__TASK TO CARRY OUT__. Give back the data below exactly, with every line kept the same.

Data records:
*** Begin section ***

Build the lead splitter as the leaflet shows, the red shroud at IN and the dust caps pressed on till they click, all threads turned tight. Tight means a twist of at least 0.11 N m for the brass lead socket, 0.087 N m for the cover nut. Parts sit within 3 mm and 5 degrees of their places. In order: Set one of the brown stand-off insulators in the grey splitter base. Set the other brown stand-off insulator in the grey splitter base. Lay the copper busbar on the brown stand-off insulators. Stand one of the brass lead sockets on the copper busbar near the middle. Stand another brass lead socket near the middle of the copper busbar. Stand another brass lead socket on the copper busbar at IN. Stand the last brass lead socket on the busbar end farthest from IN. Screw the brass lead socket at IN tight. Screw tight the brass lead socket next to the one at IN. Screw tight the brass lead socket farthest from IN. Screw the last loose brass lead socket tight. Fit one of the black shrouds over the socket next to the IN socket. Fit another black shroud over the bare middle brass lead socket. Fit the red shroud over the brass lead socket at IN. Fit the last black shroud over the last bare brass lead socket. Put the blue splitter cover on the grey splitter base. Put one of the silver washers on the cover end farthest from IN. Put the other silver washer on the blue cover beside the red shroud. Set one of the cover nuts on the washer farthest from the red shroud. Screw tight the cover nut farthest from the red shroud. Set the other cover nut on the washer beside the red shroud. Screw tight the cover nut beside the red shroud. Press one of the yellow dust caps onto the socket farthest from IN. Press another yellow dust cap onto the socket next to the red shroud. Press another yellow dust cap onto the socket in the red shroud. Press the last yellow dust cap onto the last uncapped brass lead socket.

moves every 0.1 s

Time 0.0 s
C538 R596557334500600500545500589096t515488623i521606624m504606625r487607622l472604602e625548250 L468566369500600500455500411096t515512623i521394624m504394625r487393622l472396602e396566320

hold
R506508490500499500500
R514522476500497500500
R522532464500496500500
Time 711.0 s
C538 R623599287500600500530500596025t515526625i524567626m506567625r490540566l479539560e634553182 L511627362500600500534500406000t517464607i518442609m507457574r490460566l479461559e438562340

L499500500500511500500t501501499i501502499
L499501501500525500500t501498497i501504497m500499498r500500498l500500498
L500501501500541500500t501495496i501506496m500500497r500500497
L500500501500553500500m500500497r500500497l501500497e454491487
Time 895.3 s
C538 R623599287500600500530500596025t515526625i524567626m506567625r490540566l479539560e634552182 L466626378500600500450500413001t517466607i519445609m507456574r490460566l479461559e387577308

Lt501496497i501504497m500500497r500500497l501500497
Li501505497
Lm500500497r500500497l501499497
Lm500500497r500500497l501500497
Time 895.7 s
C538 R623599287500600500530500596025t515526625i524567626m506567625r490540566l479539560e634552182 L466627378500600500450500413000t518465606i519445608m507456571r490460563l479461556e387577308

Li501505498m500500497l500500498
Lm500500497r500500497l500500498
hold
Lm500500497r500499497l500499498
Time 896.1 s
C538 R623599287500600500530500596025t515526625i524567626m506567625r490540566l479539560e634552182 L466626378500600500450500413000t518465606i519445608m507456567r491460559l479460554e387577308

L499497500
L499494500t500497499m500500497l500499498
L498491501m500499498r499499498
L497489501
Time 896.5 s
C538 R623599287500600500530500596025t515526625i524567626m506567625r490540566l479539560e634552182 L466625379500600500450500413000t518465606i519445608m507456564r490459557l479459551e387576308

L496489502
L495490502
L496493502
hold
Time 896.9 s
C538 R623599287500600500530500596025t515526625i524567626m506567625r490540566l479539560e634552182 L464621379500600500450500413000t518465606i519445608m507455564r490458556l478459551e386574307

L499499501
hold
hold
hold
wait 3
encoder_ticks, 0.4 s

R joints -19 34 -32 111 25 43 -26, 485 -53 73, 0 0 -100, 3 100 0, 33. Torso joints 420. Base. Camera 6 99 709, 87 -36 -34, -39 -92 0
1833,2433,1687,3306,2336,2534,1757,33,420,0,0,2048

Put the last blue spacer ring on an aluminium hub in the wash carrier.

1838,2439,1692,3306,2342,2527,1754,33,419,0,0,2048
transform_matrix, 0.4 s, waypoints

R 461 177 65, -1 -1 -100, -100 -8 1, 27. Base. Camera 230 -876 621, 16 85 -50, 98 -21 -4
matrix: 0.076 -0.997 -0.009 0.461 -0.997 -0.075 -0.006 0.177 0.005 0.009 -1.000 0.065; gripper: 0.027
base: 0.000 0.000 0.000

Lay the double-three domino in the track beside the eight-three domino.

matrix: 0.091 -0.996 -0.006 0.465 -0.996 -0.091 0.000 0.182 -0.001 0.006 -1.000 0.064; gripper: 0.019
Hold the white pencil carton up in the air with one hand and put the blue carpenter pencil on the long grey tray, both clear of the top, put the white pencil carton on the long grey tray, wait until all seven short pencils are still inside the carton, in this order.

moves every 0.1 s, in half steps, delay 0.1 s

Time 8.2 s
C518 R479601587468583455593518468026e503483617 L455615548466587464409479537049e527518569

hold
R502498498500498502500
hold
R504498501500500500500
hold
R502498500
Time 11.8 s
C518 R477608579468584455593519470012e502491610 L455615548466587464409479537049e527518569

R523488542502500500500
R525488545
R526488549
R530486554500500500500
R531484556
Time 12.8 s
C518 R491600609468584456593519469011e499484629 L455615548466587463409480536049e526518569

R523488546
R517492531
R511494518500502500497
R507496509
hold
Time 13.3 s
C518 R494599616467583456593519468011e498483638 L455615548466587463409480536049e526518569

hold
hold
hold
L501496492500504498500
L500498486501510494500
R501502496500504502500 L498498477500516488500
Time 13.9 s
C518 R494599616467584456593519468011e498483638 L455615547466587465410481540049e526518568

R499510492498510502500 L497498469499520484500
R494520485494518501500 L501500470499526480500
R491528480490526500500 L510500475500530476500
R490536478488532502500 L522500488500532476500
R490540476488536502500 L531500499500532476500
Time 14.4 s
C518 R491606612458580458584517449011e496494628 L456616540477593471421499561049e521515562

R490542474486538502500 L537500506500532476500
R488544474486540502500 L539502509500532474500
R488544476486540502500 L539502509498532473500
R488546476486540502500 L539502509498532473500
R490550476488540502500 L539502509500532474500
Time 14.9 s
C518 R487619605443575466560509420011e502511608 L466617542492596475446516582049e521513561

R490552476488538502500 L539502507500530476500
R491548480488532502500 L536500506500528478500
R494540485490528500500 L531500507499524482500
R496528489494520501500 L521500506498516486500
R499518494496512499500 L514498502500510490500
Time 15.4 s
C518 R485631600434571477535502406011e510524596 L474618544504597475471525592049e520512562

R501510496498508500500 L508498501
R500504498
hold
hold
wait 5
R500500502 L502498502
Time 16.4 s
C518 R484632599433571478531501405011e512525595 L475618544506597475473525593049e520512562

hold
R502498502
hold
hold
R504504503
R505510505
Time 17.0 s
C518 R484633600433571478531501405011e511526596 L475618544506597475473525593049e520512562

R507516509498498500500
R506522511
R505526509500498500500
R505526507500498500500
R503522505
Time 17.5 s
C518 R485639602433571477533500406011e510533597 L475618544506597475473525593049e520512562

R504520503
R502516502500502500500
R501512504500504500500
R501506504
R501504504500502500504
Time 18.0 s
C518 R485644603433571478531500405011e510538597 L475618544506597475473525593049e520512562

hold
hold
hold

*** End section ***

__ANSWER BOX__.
Build the lead splitter as the leaflet shows, the red shroud at IN and the dust caps pressed on till they click, all threads turned tight. Tight means a twist of at least 0.11 N m for the brass lead socket, 0.087 N m for the cover nut. Parts sit within 3 mm and 5 degrees of their places. In order: Set one of the brown stand-off insulators in the grey splitter base. Set the other brown stand-off insulator in the grey splitter base. Lay the copper busbar on the brown stand-off insulators. Stand one of the brass lead sockets on the copper busbar near the middle. Stand another brass lead socket near the middle of the copper busbar. Stand another brass lead socket on the copper busbar at IN. Stand the last brass lead socket on the busbar end farthest from IN. Screw the brass lead socket at IN tight. Screw tight the brass lead socket next to the one at IN. Screw tight the brass lead socket farthest from IN. Screw the last loose brass lead socket tight. Fit one of the black shrouds over the socket next to the IN socket. Fit another black shroud over the bare middle brass lead socket. Fit the red shroud over the brass lead socket at IN. Fit the last black shroud over the last bare brass lead socket. Put the blue splitter cover on the grey splitter base. Put one of the silver washers on the cover end farthest from IN. Put the other silver washer on the blue cover beside the red shroud. Set one of the cover nuts on the washer farthest from the red shroud. Screw tight the cover nut farthest from the red shroud. Set the other cover nut on the washer beside the red shroud. Screw tight the cover nut beside the red shroud. Press one of the yellow dust caps onto the socket farthest from IN. Press another yellow dust cap onto the socket next to the red shroud. Press another yellow dust cap onto the socket in the red shroud. Press the last yellow dust cap onto the last uncapped brass lead socket.

moves every 0.1 s

Time 0.0 s
C538 R596557334500600500545500589096t515488623i521606624m504606625r487607622l472604602e625548250 L468566369500600500455500411096t515512623i521394624m504394625r487393622l472396602e396566320

hold
R506508490500499500500
R514522476500497500500
R522532464500496500500
Time 711.0 s
C538 R623599287500600500530500596025t515526625i524567626m506567625r490540566l479539560e634553182 L511627362500600500534500406000t517464607i518442609m507457574r490460566l479461559e438562340

L499500500500511500500t501501499i501502499
L499501501500525500500t501498497i501504497m500499498r500500498l500500498
L500501501500541500500t501495496i501506496m500500497r500500497
L500500501500553500500m500500497r500500497l501500497e454491487
Time 895.3 s
C538 R623599287500600500530500596025t515526625i524567626m506567625r490540566l479539560e634552182 L466626378500600500450500413001t517466607i519445609m507456574r490460566l479461559e387577308

Lt501496497i501504497m500500497r500500497l501500497
Li501505497
Lm500500497r500500497l501499497
Lm500500497r500500497l501500497
Time 895.7 s
C538 R623599287500600500530500596025t515526625i524567626m506567625r490540566l479539560e634552182 L466627378500600500450500413000t518465606i519445608m507456571r490460563l479461556e387577308

Li501505498m500500497l500500498
Lm500500497r500500497l500500498
hold
Lm500500497r500499497l500499498
Time 896.1 s
C538 R623599287500600500530500596025t515526625i524567626m506567625r490540566l479539560e634552182 L466626378500600500450500413000t518465606i519445608m507456567r491460559l479460554e387577308

L499497500
L499494500t500497499m500500497l500499498
L498491501m500499498r499499498
L497489501
Time 896.5 s
C538 R623599287500600500530500596025t515526625i524567626m506567625r490540566l479539560e634552182 L466625379500600500450500413000t518465606i519445608m507456564r490459557l479459551e387576308

L496489502
L495490502
L496493502
hold
Time 896.9 s
C538 R623599287500600500530500596025t515526625i524567626m506567625r490540566l479539560e634552182 L464621379500600500450500413000t518465606i519445608m507455564r490458556l478459551e386574307

L499499501
hold
hold
hold
wait 3
encoder_ticks, 0.4 s

R joints -19 34 -32 111 25 43 -26, 485 -53 73, 0 0 -100, 3 100 0, 33. Torso joints 420. Base. Camera 6 99 709, 87 -36 -34, -39 -92 0
1833,2433,1687,3306,2336,2534,1757,33,420,0,0,2048

Put the last blue spacer ring on an aluminium hub in the wash carrier.

1838,2439,1692,3306,2342,2527,1754,33,419,0,0,2048
transform_matrix, 0.4 s, waypoints

R 461 177 65, -1 -1 -100, -100 -8 1, 27. Base. Camera 230 -876 621, 16 85 -50, 98 -21 -4
matrix: 0.076 -0.997 -0.009 0.461 -0.997 -0.075 -0.006 0.177 0.005 0.009 -1.000 0.065; gripper: 0.027
base: 0.000 0.000 0.000

Lay the double-three domino in the track beside the eight-three domino.

matrix: 0.091 -0.996 -0.006 0.465 -0.996 -0.091 0.000 0.182 -0.001 0.006 -1.000 0.064; gripper: 0.019
Hold the white pencil carton up in the air with one hand and put the blue carpenter pencil on the long grey tray, both clear of the top, put the white pencil carton on the long grey tray, wait until all seven short pencils are still inside the carton, in this order.

moves every 0.1 s, in half steps, delay 0.1 s

Time 8.2 s
C518 R479601587468583455593518468026e503483617 L455615548466587464409479537049e527518569

hold
R502498498500498502500
hold
R504498501500500500500
hold
R502498500
Time 11.8 s
C518 R477608579468584455593519470012e502491610 L455615548466587464409479537049e527518569

R523488542502500500500
R525488545
R526488549
R530486554500500500500
R531484556
Time 12.8 s
C518 R491600609468584456593519469011e499484629 L455615548466587463409480536049e526518569

R523488546
R517492531
R511494518500502500497
R507496509
hold
Time 13.3 s
C518 R494599616467583456593519468011e498483638 L455615548466587463409480536049e526518569

hold
hold
hold
L501496492500504498500
L500498486501510494500
R501502496500504502500 L498498477500516488500
Time 13.9 s
C518 R494599616467584456593519468011e498483638 L455615547466587465410481540049e526518568

R499510492498510502500 L497498469499520484500
R494520485494518501500 L501500470499526480500
R491528480490526500500 L510500475500530476500
R490536478488532502500 L522500488500532476500
R490540476488536502500 L531500499500532476500
Time 14.4 s
C518 R491606612458580458584517449011e496494628 L456616540477593471421499561049e521515562

R490542474486538502500 L537500506500532476500
R488544474486540502500 L539502509500532474500
R488544476486540502500 L539502509498532473500
R488546476486540502500 L539502509498532473500
R490550476488540502500 L539502509500532474500
Time 14.9 s
C518 R487619605443575466560509420011e502511608 L466617542492596475446516582049e521513561

R490552476488538502500 L539502507500530476500
R491548480488532502500 L536500506500528478500
R494540485490528500500 L531500507499524482500
R496528489494520501500 L521500506498516486500
R499518494496512499500 L514498502500510490500
Time 15.4 s
C518 R485631600434571477535502406011e510524596 L474618544504597475471525592049e520512562

R501510496498508500500 L508498501
R500504498
hold
hold
wait 5
R500500502 L502498502
Time 16.4 s
C518 R484632599433571478531501405011e512525595 L475618544506597475473525593049e520512562

hold
R502498502
hold
hold
R504504503
R505510505
Time 17.0 s
C518 R484633600433571478531501405011e511526596 L475618544506597475473525593049e520512562

R507516509498498500500
R506522511
R505526509500498500500
R505526507500498500500
R503522505
Time 17.5 s
C518 R485639602433571477533500406011e510533597 L475618544506597475473525593049e520512562

R504520503
R502516502500502500500
R501512504500504500500
R501506504
R501504504500502500504
Time 18.0 s
C518 R485644603433571478531500405011e510538597 L475618544506597475473525593049e520512562

hold
hold
hold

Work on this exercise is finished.